An NFT That Offers Free Food for Life: What Would That Be Worth?
NOTE: This dispatch originally ran on my Ministry of Alpha page at Substack in mid-August. This has been slightly edited for content and timing.
This is a story about chicken.
Like, literally chicken. As in fingers. As in real-world chicken fingers sold by a real-world chicken-finger restaurant called Sticky’s The Finger Joint.

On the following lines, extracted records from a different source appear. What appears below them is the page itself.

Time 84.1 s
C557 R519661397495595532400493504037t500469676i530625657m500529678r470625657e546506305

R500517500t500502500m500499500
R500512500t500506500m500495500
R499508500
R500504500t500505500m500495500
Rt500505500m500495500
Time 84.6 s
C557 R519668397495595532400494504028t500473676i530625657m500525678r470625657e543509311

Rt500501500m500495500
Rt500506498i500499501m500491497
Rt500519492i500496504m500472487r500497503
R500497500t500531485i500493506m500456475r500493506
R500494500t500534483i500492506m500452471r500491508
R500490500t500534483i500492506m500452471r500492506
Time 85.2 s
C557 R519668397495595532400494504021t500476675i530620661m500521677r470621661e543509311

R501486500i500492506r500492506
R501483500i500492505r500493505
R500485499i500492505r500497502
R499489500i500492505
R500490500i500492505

Because of that, I suspect most people have probably already stopped reading. And those who’ve made it this far will very likely not heed this advice:
Mint a few Hungry Robot Chicken Club NFTs before they’re gone. They cost all of one measly SOL, or about $31 today. Stick them in your hardware wallet, and then go on about your day. (You can mint them here. There are 472 left, last time I looked on Sept. 2.)
Then, forget you own them. Don’t even think about them.
And one day, when you’re reading about this wacky, chicken-finger joint that launched a trend among restaurants, you’re going to remember: “Holy chicken shit! I own some of those!”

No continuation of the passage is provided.